Pottebaum v. Hinds

HARRIS, Justice

(dissenting).

The majority makes two leaps. For the first time we adopt the so-called firemans’ rule. And the rule is applied against a police officer in a dram shop case. I have reservations about the first leap and respectfully disagree with the second.

I. It seems to me that there is considerable force in the criticism (cited by the majority) of the rule. I have no disagreement with the obvious fact that fire fighters or police officers, in responding to a call for assistance, are no ordinary invitees. They volunteer for hazardous undertakings as a matter of career choice.

On the other hand, I think this obvious fact is already well accommodated as a part of fundamental tort law. I see no need for establishing a special rule of no liability in claims by fire fighters or police officers.

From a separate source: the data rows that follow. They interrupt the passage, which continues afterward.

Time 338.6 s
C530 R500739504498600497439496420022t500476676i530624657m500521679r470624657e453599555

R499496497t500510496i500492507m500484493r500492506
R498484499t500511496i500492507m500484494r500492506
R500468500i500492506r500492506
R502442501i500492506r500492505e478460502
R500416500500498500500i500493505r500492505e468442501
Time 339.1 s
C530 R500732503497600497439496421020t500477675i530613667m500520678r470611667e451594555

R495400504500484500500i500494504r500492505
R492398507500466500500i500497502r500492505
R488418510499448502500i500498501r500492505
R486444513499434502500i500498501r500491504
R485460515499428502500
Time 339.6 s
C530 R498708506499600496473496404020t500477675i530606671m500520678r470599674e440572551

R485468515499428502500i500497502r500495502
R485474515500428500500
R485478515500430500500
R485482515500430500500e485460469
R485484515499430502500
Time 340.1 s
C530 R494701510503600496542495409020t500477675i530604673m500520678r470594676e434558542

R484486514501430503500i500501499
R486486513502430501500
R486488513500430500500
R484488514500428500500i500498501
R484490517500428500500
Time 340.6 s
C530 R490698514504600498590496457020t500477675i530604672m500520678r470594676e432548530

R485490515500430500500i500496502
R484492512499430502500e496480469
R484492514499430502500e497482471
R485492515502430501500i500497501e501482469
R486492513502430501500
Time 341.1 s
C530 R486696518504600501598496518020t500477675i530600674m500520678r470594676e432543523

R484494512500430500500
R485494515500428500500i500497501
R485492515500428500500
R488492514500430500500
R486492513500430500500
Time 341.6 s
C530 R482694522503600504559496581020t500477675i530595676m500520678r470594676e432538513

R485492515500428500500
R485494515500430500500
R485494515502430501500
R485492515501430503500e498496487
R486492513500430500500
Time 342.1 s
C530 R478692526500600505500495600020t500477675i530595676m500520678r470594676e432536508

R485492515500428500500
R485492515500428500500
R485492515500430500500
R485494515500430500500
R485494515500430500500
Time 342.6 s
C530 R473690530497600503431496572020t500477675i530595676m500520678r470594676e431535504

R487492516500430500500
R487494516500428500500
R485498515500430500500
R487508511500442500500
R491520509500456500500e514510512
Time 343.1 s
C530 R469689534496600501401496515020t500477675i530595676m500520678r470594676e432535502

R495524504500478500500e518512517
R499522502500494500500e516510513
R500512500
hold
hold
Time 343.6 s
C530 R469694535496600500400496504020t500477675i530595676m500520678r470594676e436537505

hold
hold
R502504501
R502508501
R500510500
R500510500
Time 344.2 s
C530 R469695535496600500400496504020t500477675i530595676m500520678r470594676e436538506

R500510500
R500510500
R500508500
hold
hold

II. If a firemans’ rule is to be adopted it should not apply here. The dram shop statutes provide a statutory right of recovery. We have said that “[d]ram shop statutes impose strict liability .... ” Williams v. Klemesrud, 197 N.W.2d 614, 617, 64 A.L.R.3d 843, 846 Iowa (1972). The statute accords this right of recovery to “[ejvery ... person who shall be injured in person or property _” Iowa Code § 123.92 (1983).

I think it is inappropriate to create an exception to the statute by adopting a common law rule. I think the trial court correctly overruled the dram shop operator’s motion for judgment on the pleadings. .

I would affirm.

McCORMICK and LARSON, JJ., join this dissent.